Equal Justice Under Law
The stirring injunction that adorns the pediment of the US Supreme Court has a new resonance today – and Andrew Sullivan is ecstatic.
In a 6/3 majority decision the Court yesterday struck down the gay-specific anti sodomy laws of Texas thereby implicitly invalidating all remaining constraints against private adult consensual sexual expression – straight and gay – within the US. It also overturns the Court’s judgment in Bowers vs Hardwick 17 years ago – the case that allowed the continuation of state-imposed, sexuality-specific discrimination.
The case arose in 1998 when a Houston householder feuding with a gay neighbour, called the cops on the false pretext that “a guy is going crazy with a gun next door.” The cops instead found two guys having sex and promptly charged them under legislaton that prohibited such monstrous goings-on.
Justice Anthony M. Kennedy, writing for the majority, said that gay people “are entitled to respect for their private lives,” adding that “the state cannot demean their existence or control their destiny by making their private sexual conduct a crime.”
Justices John Paul Stevens, David H. Souter, Ruth Bader Ginsburg and Stephen G. Breyer agreed with Justice Kennedy.
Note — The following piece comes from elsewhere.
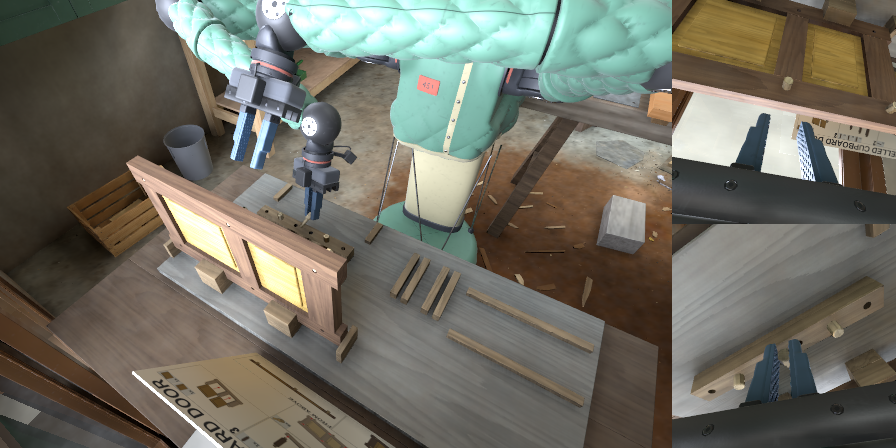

Justice Sandra Day O’Connor sided with the majority in its decision, but in a separate opinion disagreed with some of Justice Kennedy’s reasoning.
Justice Antonin Scalia wrote the dissent and took the unusual step of reading it aloud from the bench this morning, saying “the court has largely signed on to the so-called homosexual agenda,” while adding that he personally has “nothing against homosexuals.” Joining Justice Scalia’s dissent were Chief Justice William H. Rehnquist and Justice Clarence Thomas.
Justice Scalia said he believed the ruling paved the way for homosexual marriages. “This reasoning leaves on shaky, pretty shaky, grounds state laws limiting marriage to opposite-sex couples,” he wrote.
Justice Thomas on the other hand observed that had he been a Texas legislator, he would have voted to repeal a “stupid” law but that he did not believe that the constitutional case had been made for the Court so to do.
I’m not sure what the “homosexual agenda” is but I suspect the US is a long way from imposing compulsory gym workouts and inherent good taste requirements on all adult males….
Pull the other leg, Henry
Jason Soon’s employer Henry Ergas in today’s Australian newspaper:
SENATOR Richard Alston’s announcement that legislation will be introduced to sell off the 50.1 per cent of Telstra that is government-owned could create a more dynamic and competitive telecommunications market.
Sure Henry. Just like selling the Commonwealth Bank created a more dynamic and competitive banking sector, and selling Qantas created a more dynamic and competitive airline sector. Moreover, unlike Telstra in its fixed telephony infrastructure, neither of them were monopolies. Telstra doesn’t have any competitors Henry, except the almost insolvent Optus in a tiny part of Australia.
Of course, the situation is quite different with Telstra’s interests in mobile telephony, data/Internet, cable TV and overseas telcos. They could quite appropriately be sold off 100% to the private sector. However, there is no reasonable case whatever for selling off any further part of the public interest in Telstra’s core fixed telephony infrastructure.
This is a classic example of blind neo-liberal dogma overwhelming rationality. Hopefully the Senate will tell Howard to jam it where the sun don’t shine, along with his media reforms. There’s no real doubt now that Howard is constructing the scene for a double dissolution election, so let’s bring it on. The starker the choice on what sort of Australia we want to live in, the better. Any competent Labor leader will wipe the floor with Howard, given all these appalling and unpopular Bills. Wait a minute! What am I saying? Simon the Unlikeable!? Aaargh!!!!